4 min read
I think I'm going to approach this a bit more artistically and a bit less scholarly than may be intended, but I can't help myself.
I was most taken with the topics generated from the prescribed settings (50 topics, 1000 iterations, 20 words per topic):
Space Pirates: strap captain narcissa ship chap board time behaviour morgan surgeon immediately body uncle mate cried expence put told banter thomson
time travel, space ships, best friends, beautiful aliens, and witty remarks from the medic.
The next three all have exceptionally good final three words. I wonder how much the order matters to my understanding of the topics, and how random the order is.
Evening Passion: eyes purpose attention voice tears peace stood silence instantly fixed ground soul night distress place led felt length rose equally
two lovers part in a moonlit garden.
Americans Abroad: peregrine pm pickle lord pipes hero commodore gentleman mrs emilia hatchway love trunnion lieutenant jolter painter company view french behaviour
men in double-breasted suits aboard steamers talk of art and war over lunch.
I'm having a lot of fun with these.
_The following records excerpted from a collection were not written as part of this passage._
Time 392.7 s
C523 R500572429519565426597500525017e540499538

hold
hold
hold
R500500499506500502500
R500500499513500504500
They remind me of poems without linebreaks. The NY Times has a running column that makes poems out of missed connections postings on Craigslist, which remind me of this. It makes me really want to write found poetry for my experimental bibliography.
I generated two other lists of topics: one simple, and one complex. Both were disappointing.
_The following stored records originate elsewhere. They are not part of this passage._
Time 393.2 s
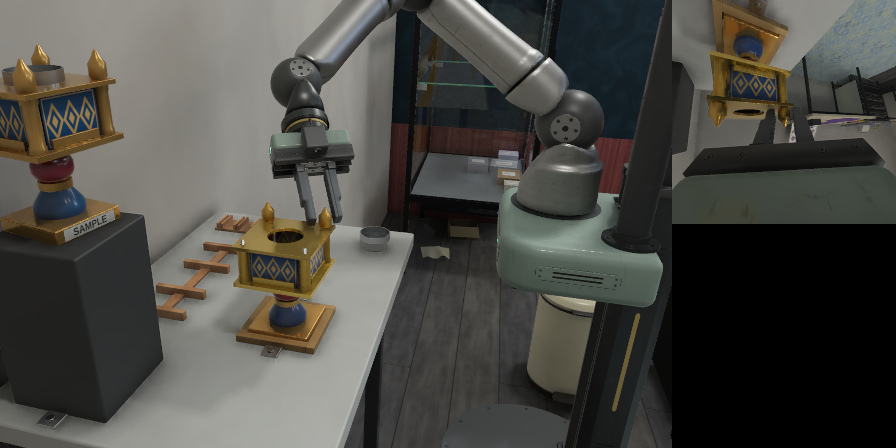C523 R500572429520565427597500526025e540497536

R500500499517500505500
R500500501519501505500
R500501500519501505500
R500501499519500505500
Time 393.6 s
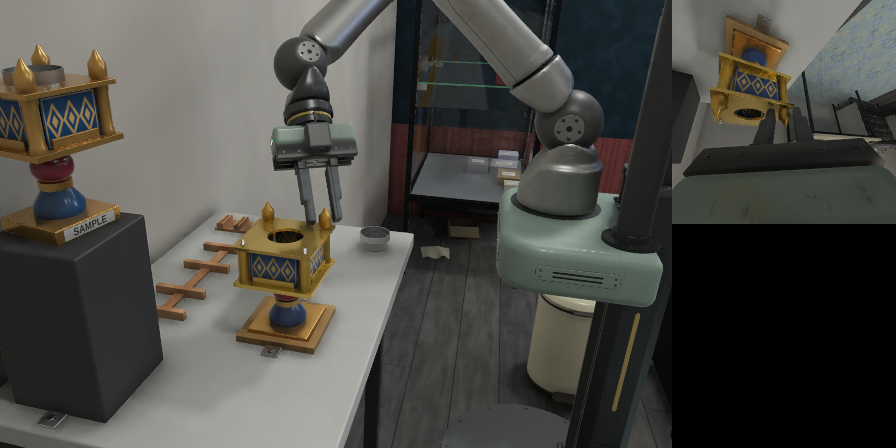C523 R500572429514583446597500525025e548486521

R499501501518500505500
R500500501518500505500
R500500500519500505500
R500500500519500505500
10 topics, 100 iterations, 10 words per topic:
pastoral epic: time power pleasure present life nature happiness english country thousand
In fact, the simplicity of the settings has led me to the most complex, or at the very least, abstract topics. I have asked the computer to distill novels to their basest forms for me. If I consider novels an imitation or representation of reality, then I am nearly asking a computer to find the meaning of life. That, of course, did not work out so nicely in The Hitchhiker's Guide to the Universe.
20 topics, 2000 iterations, 15 words, no stopwords:
this took 30 mins for the program to complete.
The most interesting topic this:
an ode to ee cummings: the to of i in a it not that but for be have as my
Satisfyingly the opposite of the "simple" results, but otherwise too basic, too superficial.
Of course, I could write about the easily labeled topics: church, or voyages, or one topic that was very obviously Pamela. What's the fun in that? Topic modeling effectively takes something sciencey and relieves it of any obligation to be scientific. We take all these data that have been collected in the most absolutely unbiased process and require that they be nearly arbitrarily (certainly subjectively) named, labeled, and sorted.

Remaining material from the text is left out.